Definitivamente, a merecer visitas regulares em vez das cada vez mais desorganizadas e confusas FNAC's...

5 de dezembro de 2007

Do baú

Chegado a Londres com dois comparsas numa viagem de Interail, logo o meu amigo Kieran, sabendo da minha paranóia pelos extintos Marillion, me avisou que o Fish, vocalista da banda que, entretanto, seguira carreira a solo, ia dar uma série de concertos na Escócia.

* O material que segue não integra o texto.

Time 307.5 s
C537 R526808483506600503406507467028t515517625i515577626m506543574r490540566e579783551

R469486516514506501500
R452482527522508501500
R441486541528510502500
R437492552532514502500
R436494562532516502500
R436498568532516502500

Informou-me que o manos Bryan e Paul tinham passado a viver em Edimburgo e, se quisesse, ligava-lhes para lá irmos. Ele ligou, eu falei com eles e, claro, lá fomos, mas éramos para ficar apenas um dia ou dois e abancámos durante uma semana! (Um dia prosarei sobre esta estonteante aventura...)

A dupla que me acompanhou desde Portugal era também fã assumida e assim que pusemos o pé na bela capital escocesa, não descansámos enquanto não fomos à industrial e eterna cidade rival de Glasgow comprar os bilhetes para o concerto, num local parecido com o saudoso salão de festas lisboeta Rock Rendez-Vous - a foto que encima o texto é mesmo o papelinho mágico!

Vem isto a propósito do concerto do Fish, hoje, na Aula Magna, integrado na digressão que serve para assinalar os 20 anos passados sobre a edição do álbum Clutching at Straws, de 1987. Escusado será dizer que, tal como os dois cúmplices dessa excitante jornada, estarei a abanar a carola logo à noite no concerto.

P.S. Conforme lembrou o tocante post do w. v. d., a determinda altura da minha humilde existência era conhecido na escola secundária como "o gajo do blusão dos Marillion", devido a um pequeno rectângulo bordado nas costas do dito com o nome do grupo.